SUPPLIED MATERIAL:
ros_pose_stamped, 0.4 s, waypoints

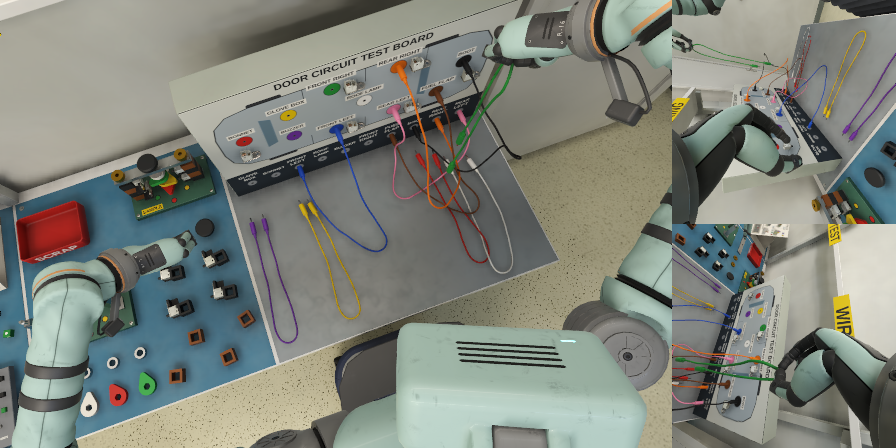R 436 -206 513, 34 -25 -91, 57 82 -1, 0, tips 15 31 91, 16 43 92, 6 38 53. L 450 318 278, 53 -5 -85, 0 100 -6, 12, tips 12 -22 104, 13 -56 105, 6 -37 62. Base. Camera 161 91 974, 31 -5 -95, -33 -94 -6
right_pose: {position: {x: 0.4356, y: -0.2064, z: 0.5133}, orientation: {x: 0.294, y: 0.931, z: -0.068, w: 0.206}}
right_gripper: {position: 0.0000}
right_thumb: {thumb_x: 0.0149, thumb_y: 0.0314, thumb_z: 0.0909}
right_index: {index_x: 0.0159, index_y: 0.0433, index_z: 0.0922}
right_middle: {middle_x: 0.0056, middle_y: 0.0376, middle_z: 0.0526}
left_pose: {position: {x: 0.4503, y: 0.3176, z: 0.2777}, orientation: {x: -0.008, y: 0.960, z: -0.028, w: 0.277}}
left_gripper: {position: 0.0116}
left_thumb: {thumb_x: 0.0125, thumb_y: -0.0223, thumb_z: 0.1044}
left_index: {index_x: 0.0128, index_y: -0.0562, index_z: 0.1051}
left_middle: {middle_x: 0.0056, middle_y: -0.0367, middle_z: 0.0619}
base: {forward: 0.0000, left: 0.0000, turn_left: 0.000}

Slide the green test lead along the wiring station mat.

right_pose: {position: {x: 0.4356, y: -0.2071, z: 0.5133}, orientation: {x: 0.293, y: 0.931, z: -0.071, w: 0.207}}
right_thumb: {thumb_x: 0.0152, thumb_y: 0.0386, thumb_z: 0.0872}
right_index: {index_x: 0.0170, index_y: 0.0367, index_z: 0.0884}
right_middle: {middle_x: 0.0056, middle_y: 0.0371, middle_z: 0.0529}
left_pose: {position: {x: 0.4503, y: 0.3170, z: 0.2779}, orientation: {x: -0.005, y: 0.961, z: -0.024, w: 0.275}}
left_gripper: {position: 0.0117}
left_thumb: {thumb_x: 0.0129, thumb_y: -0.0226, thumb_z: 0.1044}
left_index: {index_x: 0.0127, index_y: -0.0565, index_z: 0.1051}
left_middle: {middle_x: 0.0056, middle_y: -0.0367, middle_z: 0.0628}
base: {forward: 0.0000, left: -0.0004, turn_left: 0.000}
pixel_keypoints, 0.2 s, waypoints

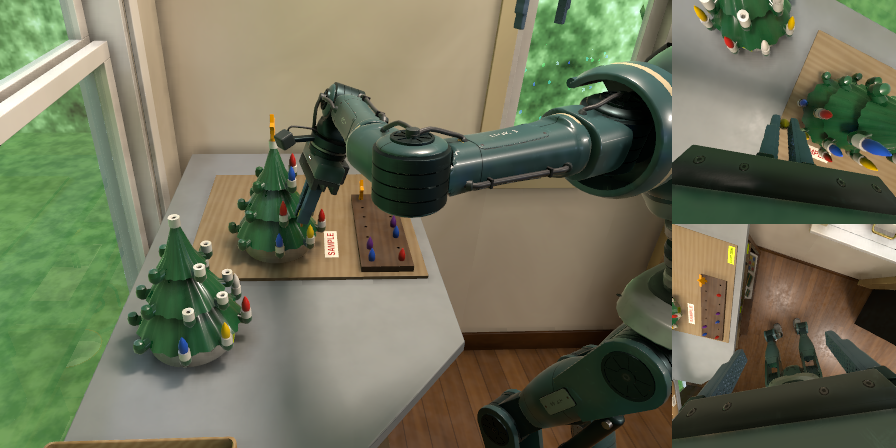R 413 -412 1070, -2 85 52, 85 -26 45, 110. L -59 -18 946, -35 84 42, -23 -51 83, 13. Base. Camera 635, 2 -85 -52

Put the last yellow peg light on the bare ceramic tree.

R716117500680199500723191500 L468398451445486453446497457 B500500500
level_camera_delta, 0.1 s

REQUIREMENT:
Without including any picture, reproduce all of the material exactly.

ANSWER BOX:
ros_pose_stamped, 0.4 s, waypoints

R 436 -206 513, 34 -25 -91, 57 82 -1, 0, tips 15 31 91, 16 43 92, 6 38 53. L 450 318 278, 53 -5 -85, 0 100 -6, 12, tips 12 -22 104, 13 -56 105, 6 -37 62. Base. Camera 161 91 974, 31 -5 -95, -33 -94 -6
right_pose: {position: {x: 0.4356, y: -0.2064, z: 0.5133}, orientation: {x: 0.294, y: 0.931, z: -0.068, w: 0.206}}
right_gripper: {position: 0.0000}
right_thumb: {thumb_x: 0.0149, thumb_y: 0.0314, thumb_z: 0.0909}
right_index: {index_x: 0.0159, index_y: 0.0433, index_z: 0.0922}
right_middle: {middle_x: 0.0056, middle_y: 0.0376, middle_z: 0.0526}
left_pose: {position: {x: 0.4503, y: 0.3176, z: 0.2777}, orientation: {x: -0.008, y: 0.960, z: -0.028, w: 0.277}}
left_gripper: {position: 0.0116}
left_thumb: {thumb_x: 0.0125, thumb_y: -0.0223, thumb_z: 0.1044}
left_index: {index_x: 0.0128, index_y: -0.0562, index_z: 0.1051}
left_middle: {middle_x: 0.0056, middle_y: -0.0367, middle_z: 0.0619}
base: {forward: 0.0000, left: 0.0000, turn_left: 0.000}

Slide the green test lead along the wiring station mat.

right_pose: {position: {x: 0.4356, y: -0.2071, z: 0.5133}, orientation: {x: 0.293, y: 0.931, z: -0.071, w: 0.207}}
right_thumb: {thumb_x: 0.0152, thumb_y: 0.0386, thumb_z: 0.0872}
right_index: {index_x: 0.0170, index_y: 0.0367, index_z: 0.0884}
right_middle: {middle_x: 0.0056, middle_y: 0.0371, middle_z: 0.0529}
left_pose: {position: {x: 0.4503, y: 0.3170, z: 0.2779}, orientation: {x: -0.005, y: 0.961, z: -0.024, w: 0.275}}
left_gripper: {position: 0.0117}
left_thumb: {thumb_x: 0.0129, thumb_y: -0.0226, thumb_z: 0.1044}
left_index: {index_x: 0.0127, index_y: -0.0565, index_z: 0.1051}
left_middle: {middle_x: 0.0056, middle_y: -0.0367, middle_z: 0.0628}
base: {forward: 0.0000, left: -0.0004, turn_left: 0.000}
pixel_keypoints, 0.2 s, waypoints

R 413 -412 1070, -2 85 52, 85 -26 45, 110. L -59 -18 946, -35 84 42, -23 -51 83, 13. Base. Camera 635, 2 -85 -52

Put the last yellow peg light on the bare ceramic tree.

R716117500680199500723191500 L468398451445486453446497457 B500500500
level_camera_delta, 0.1 s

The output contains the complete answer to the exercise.